À 3h00 du matin, les pro-Kadhafi « ont expulsé femmes et enfants et ont occupé leurs maisons », a raconté un insurgé, Fathi Al Gadaf. Des femmes ont prévenu les insurgés par « des gestes de la main, des signes. Certains soldats cachés ont alors lancé l’embuscade ».

Selon un médecin, les combats ont fait deux morts et une trentaine de blessés, dont un journaliste français. Dimanche après-midi, un journaliste de l’AFP a encore entendu des tirs d’artillerie près de Ben Jawad.

Les insurgés libyens ont également contesté la reprise de Tobrouk. « La région allant d’Ajdabiya à la frontière égyptienne est sous notre contrôle », a assuré Fateh Faraj, un membre du conseil des insurgés à Tobrouk, joint par téléphone.

Offensive à l’arme lourde à Misrata

À Misrata, 3e ville du pays à 150 km à l’est de Tripoli, un habitant et un insurgé ont déclaré par téléphone à l’AFP que la ville était contrôlée par l’insurrection, mais qu’une offensive gouvernementale à l’arme lourde était en cours.

« Les chars tirent des obus sur le centre-ville, près du siège de la radio », a expliqué un habitant. « Les habitants n’ont pas d’armes. Si la communauté internationale n’intervient pas rapidement, ce sera le carnage », a-t-il ajouté.

À Tripoli, le régime a orchestré une manifestation de soutien au colonel Kadhafi pour célébrer la « victoire ». Soldats, policiers et miliciens ont tiré en l’air en signe de joie. « Nous avons gagné, Al-Qaïda est parti », affirmait un soldat. Dans le centre, 4 000 à 5 000 partisans de Kadhafi se sont rassemblés sur la place Verte.

Samedi, le gouvernement avait mené une importante contre-offensive à Zawiyah, à 60 km à l’ouest de Tripoli, tuant au moins sept personnes selon une source médicale.

Sur le plan politique, les insurgés continuaient de s’organiser. Le Conseil national créé le 27 février par l’insurrection s’est réuni samedi pour la première fois et s’est déclaré « le seul représentant de la Libye ».

La France favorable à une zone d’interdiction aérienne

Dimanche, la France a salué ce Conseil national, apportant son « soutien aux principes qui l’animent et aux objectifs qu’il s’assigne ». Le ministre français des Affaires étrangères, Alain Juppé, a cependant estimé qu’une intervention militaire aurait des « effets négatifs » et s’est prononcé en faveur d’une zone d’interdiction aérienne pour empêcher les bombardements.

Londres a confirmé qu’une « petite équipe diplomatique » britannique se trouvait à Benghazi.

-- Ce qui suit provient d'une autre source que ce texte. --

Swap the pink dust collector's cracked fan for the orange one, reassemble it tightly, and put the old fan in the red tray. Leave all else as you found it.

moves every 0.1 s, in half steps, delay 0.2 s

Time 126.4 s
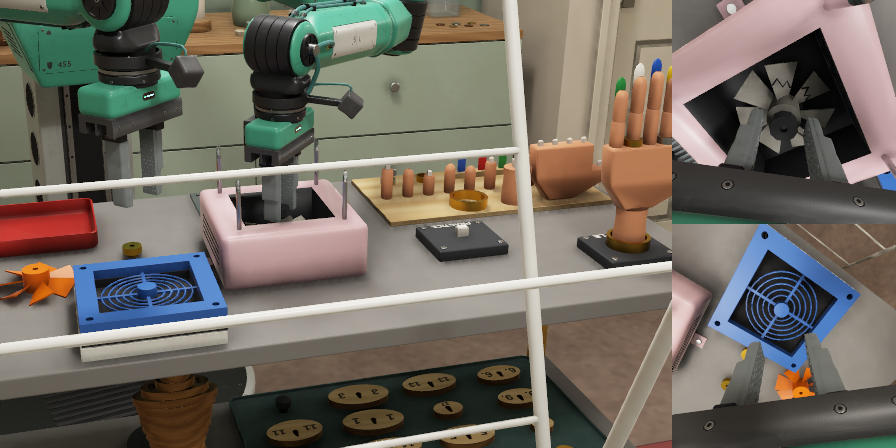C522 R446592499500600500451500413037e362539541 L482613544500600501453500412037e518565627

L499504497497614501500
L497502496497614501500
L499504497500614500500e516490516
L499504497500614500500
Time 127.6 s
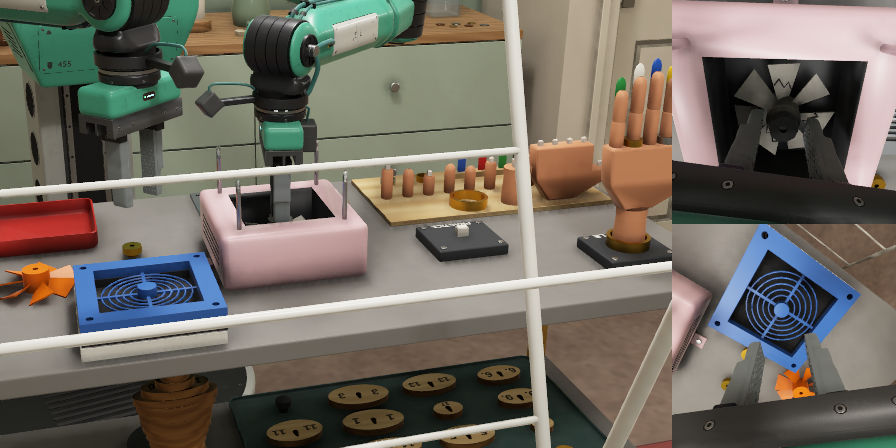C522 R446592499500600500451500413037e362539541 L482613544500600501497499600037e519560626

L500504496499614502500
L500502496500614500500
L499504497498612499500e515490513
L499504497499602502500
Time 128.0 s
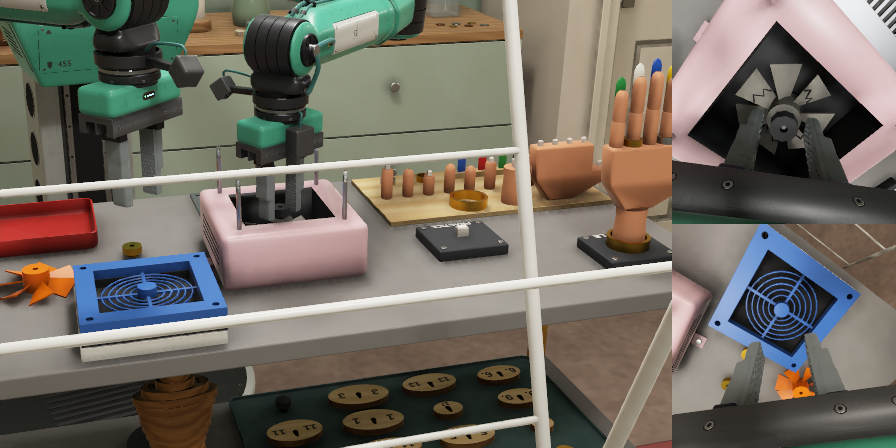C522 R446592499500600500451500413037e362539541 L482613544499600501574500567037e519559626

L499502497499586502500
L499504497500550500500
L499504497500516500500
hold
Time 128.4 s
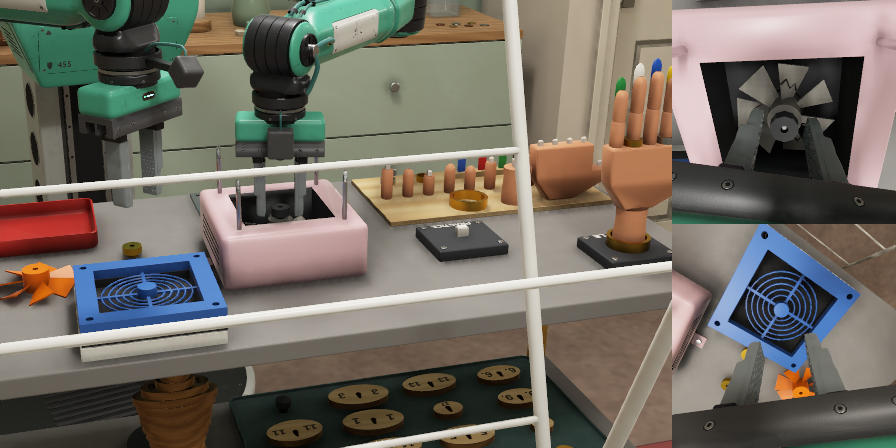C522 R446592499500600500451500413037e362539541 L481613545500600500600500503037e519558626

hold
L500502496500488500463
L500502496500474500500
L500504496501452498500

Selon l’opposition libyenne, un diplomate et des militaires britanniques ont été arrêtés après leur arrivée dans une zone contrôlée par les insurgés et se trouvent désormais « en sécurité ».

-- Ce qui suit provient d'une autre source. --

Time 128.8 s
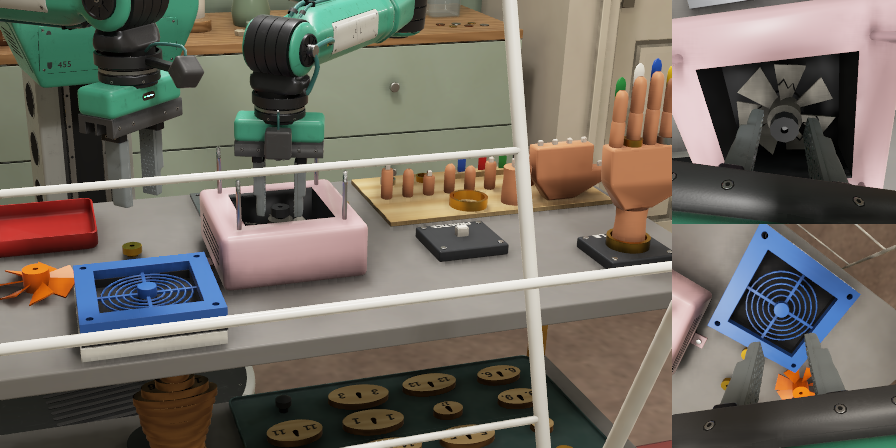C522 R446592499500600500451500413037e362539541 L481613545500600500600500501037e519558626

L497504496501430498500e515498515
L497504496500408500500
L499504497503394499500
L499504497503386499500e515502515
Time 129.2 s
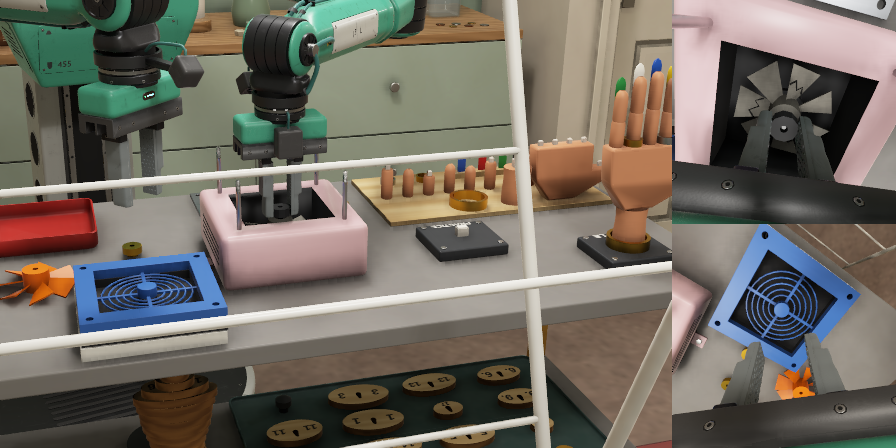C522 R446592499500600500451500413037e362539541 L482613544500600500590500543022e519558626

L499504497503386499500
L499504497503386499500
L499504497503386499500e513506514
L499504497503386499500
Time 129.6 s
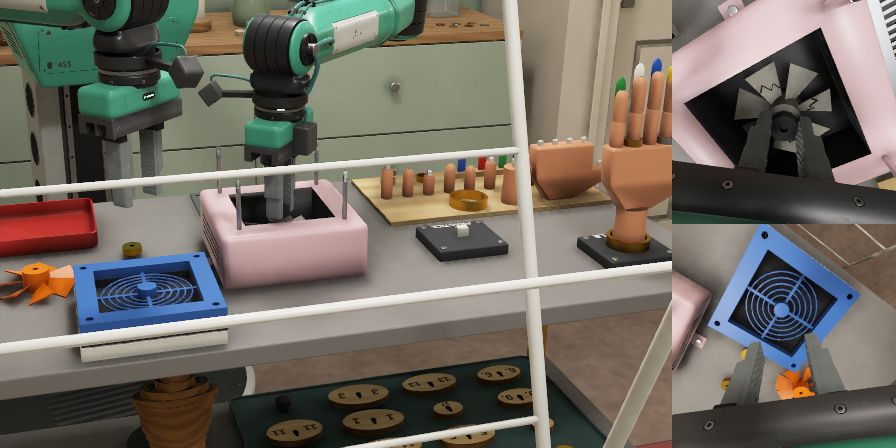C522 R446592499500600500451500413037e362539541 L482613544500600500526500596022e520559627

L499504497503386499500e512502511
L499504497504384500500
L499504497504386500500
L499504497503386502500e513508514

À l’ONU, des diplomates ont annoncé dimanche que la commission des sanctions sur la Libye tiendrait sa première réunion dans les prochains jours et serait présidée par le Portugal.

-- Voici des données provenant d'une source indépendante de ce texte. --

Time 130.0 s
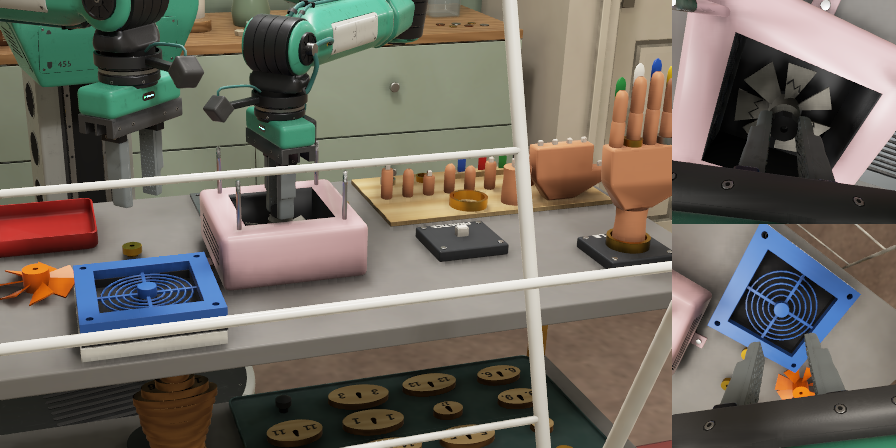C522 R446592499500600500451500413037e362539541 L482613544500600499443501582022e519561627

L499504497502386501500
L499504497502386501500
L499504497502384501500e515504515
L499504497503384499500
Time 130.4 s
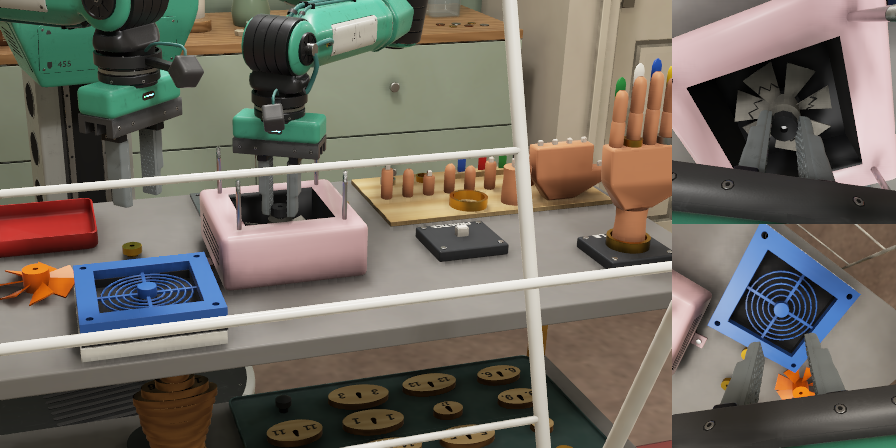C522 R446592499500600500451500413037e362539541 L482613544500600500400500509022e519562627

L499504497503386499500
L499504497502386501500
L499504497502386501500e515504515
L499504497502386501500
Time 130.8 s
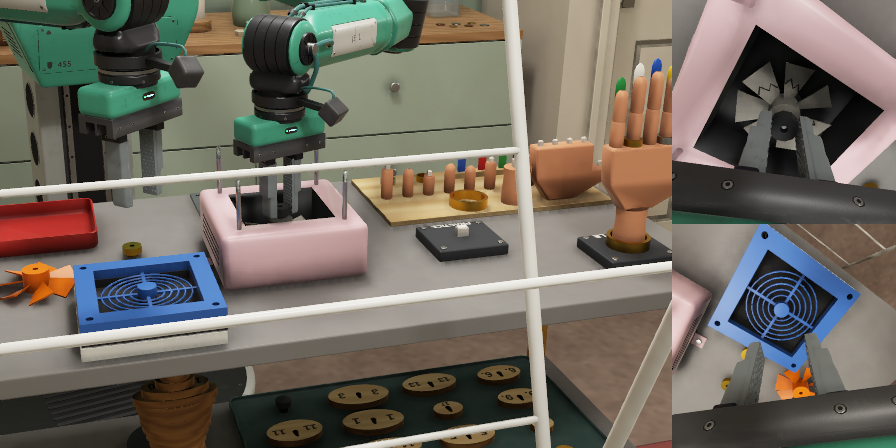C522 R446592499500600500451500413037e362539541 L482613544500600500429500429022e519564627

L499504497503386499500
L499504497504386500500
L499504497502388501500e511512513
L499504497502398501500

Plus de 191 000 personnes ont fui à ce jour les violences et environ 10 000 personnes déplacées se dirigeaient vers la frontière égyptienne, selon l’ONU.

Le Royaume-Uni, qui a déjà évacué vers Le Caire plus de 6 000 Égyptiens réfugiés à la frontière tunisienne, a annoncé dimanche qu’il allait rapatrier 500 Bangladais ayant fui les violences en Libye.